Expanding The Scope of the Audit
IRS examiners are trained to go on fishing expeditions. This is generally fine so long as they stay within the scope of the audit. For example, if you’re being audited for your 2018 tax return, it’s expected that they’ll ask about deductions claimed for that year. However, if the audit notice mentioned only the 2018 tax return, and no other significant issues were revealed during your examination to expand the tax years under audit, the auditor shouldn’t be asking about evidence of your 2016 expenses. (See IRM 4.10.2.7.1 Scope of Examination for more information on the scope of examination).
The danger in allowing the IRS examiner to expand the scope of the audit is that it can increase your tax liability. You don’t want the IRS poking their nose into additional tax years. If the examiner is fishing, consider retaining an experienced tax attorney to represent you during your audit.
The IRS Auditor Interviews Other People
This problem can arise if you’re subject to a field audit. During a field audit involving a business, the examiner will want to talk to employees and possibly customers, especially if you run a cash-intensive business. They’re expected to be chatty to find out everything they can about your business’s overall financial picture. This interview of employees and customers may not be to your benefit. Even if you trust your employees, there’s still an off chance that they might provide compromising information. To address this problem, have the examiner come when you know the office will be deserted. Additionally, you can use the reason that allowing the examiner to come during business hours will interrupt your operations. Again, an audit defense attorney can best advise you on how to deal with a field audit of your business.
Assessment Without Notice
Phantom assessments are shocking and upsetting. This is the term used when you suddenly receive an assessment without receiving notice that you’re being audited.
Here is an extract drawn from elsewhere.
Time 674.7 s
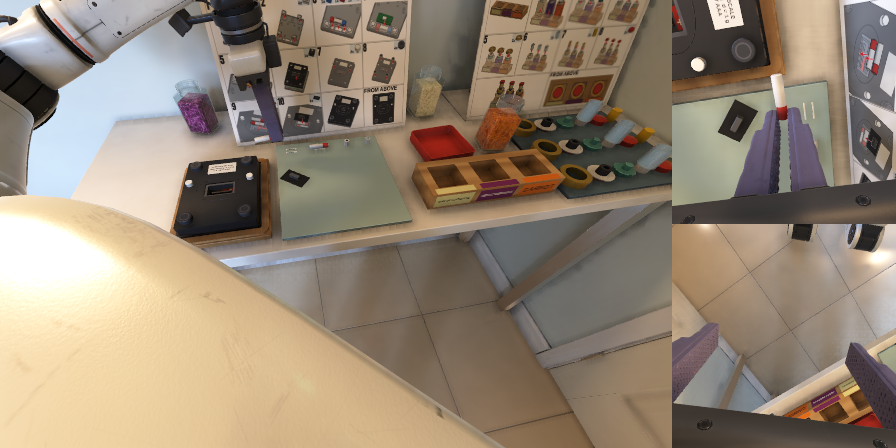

This happens because the IRS is legally mandated to send a notice to your last known address. However, the assessment may have been sent to your old address. If you don’t reply to the assessment, the IRS treats you as a no-show and proceeds with the audit anyway.
If you receive a phantom assessment, you can call either the IRS office that sent it or the Taxpayer Advocate Service and request an audit reconsideration.
Appeal The Assessment
Following the audit, the examiner may assess additional tax liability. Upon receiving notice of the assessment, the taxpayer has limited time to file an appeal. Of course, before filing an appeal, consult with tax counsel to evaluate the strength of your case. In some cases, appealing the results of your audit can save thousands of dollars, even considering the cost of legal representation.